The bispecific T-cell engager molecule blinatumomab was found to improve overall survival for patients with no measurable residual disease (MRD) after initial treatment for B-lineage acute lymphoblastic leukemia (ALL), according to the phase III ECOG-ACRIN E1910 trial presented by Litzow et al at the 2022 American Society of Hematology (ASH) Annual Meeting and Exposition (Abstract LBA-1). The findings suggest that blinatumomab—which is currently U.S. Food and Drug Administration (FDA)-approved for patients with MRD-positive B-lineage ALL who are in remission and those who do not respond to chemotherapy or relapse after an initial response—is safe and effective as a first-line therapy for patients with this cancer, according to researchers.
“Our study shows that adding blinatumomab to chemotherapy keeps patients in remission and improves their survival,” said presenting author Mark Litzow, MD, of Mayo Clinic in Rochester, Minnesota. “Based on what we’re finding, I think this is the new standard of care.”
Blinatumomab is a bispecific antibody that works by bringing a patient’s T cells into close proximity to leukemia cells so that the immune system can destroy the cancer. Previous studies have found that it improves outcomes for patients with a detectable amount of leukemia after the initial course of chemotherapy (MRD-positive), a group at a relatively high risk of relapse. The ECOG-ACRIN E1910 trial demonstrated blinatumomab also brings significant benefits for patients without detectable disease after initial treatment (MRD-negative), who generally have a better prognosis.
ECOG-ACRIN E1910 Details
The trial enrolled 488 newly diagnosed adult patients with B-lineage ALL at 77 clinical sites in the United States, Canada, and Israel. All participants received an initial course of standard combination induction chemotherapy for 2.5 months. Patients who were in remission at the end of induction treatment moved on to an intensification phase. The purpose of intensification was to stop leukemia from developing in the central nervous system—a common site of relapse if not prevented.
Researchers determined MRD status (negative or positive) at a central testing laboratory after the intensification phase, then randomly assigned participants to receive either a standard course of consolidation chemotherapy or chemotherapy interspersed with four cycles of blinatumomab.
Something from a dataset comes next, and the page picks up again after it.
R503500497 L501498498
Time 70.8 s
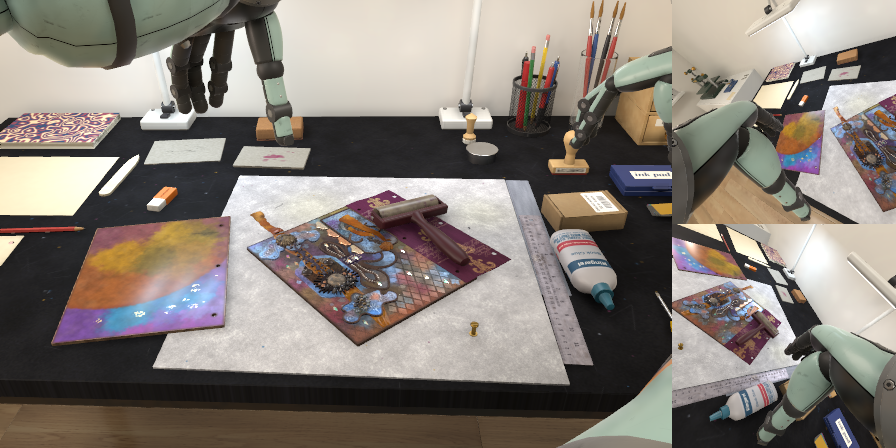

Following this, participants were monitored for 2.5 years while taking standard maintenance therapy. The trial included the option for patients to proceed to a stem cell transplant at the discretion of the treating physician.
KEY POINTS
- Patients who received blinatumomab plus chemotherapy during the consolidation phase fared significantly better, with an overall survival rate of 83% compared with 65% among patients receiving consolidation chemotherapy alone.
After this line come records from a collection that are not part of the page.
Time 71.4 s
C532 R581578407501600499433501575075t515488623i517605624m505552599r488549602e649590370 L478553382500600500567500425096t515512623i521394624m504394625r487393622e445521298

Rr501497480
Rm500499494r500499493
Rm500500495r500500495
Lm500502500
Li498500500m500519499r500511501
- A total of 17 of those receiving blinatumomab and 39 of those receiving chemotherapy alone died by the time of the interim analysis.
Outcomes
In a planned interim analysis at a median of 43 months, researchers assessed outcomes among 224 patients who were MRD-negative following induction chemotherapy. The results showed patients who received blinatumomab plus chemotherapy during the consolidation phase fared significantly better, with an overall survival rate of 83% compared with 65% among patients receiving consolidation chemotherapy alone. A total of 17 of those receiving blinatumomab and 39 of those receiving chemotherapy alone died by the time of the interim analysis.
“Patients who are MRD-negative have a better prognosis than patients who are MRD-positive, generally, but they still relapse. We think we can do better, so we wanted to see if blinatumomab would improve the results in this already somewhat favorable risk group, and the study showed that it did,” said Dr. Litzow.
Initially, the trial randomly assigned MRD-positive patients to the two study arms, but this random assignment ended after the FDA approved the drug for this patient population in 2018. Moving forward, all patients who were MRD-positive in the trial were assigned to the arm providing blinatumomab plus chemotherapy, while patients who were MRD-negative continued to be randomly assigned.
The study found no new safety concerns associated with the use of blinatumomab. Researchers used 72- and 96-hour infusions in 72% of the patients; these infusion times proved necessary to feasibly conduct the trial.
The team plans to further analyze the data to determine whether particular subgroups of patients are more likely to benefit from blinatumomab than others.
Disclosure: The trial was designed and conducted by the ECOG-ACRIN Cancer Research Group (ECOG-ACRIN) with participation from the National Clinical Trials Network funded by the National Cancer Institute, part of the National Institutes of Health. Amgen, the manufacturer of blinatumomab, provided support and the drug used in the study under a Cooperative Research and Development Agreement with NCI. For full disclosures of the study authors, visit ash.confex.com.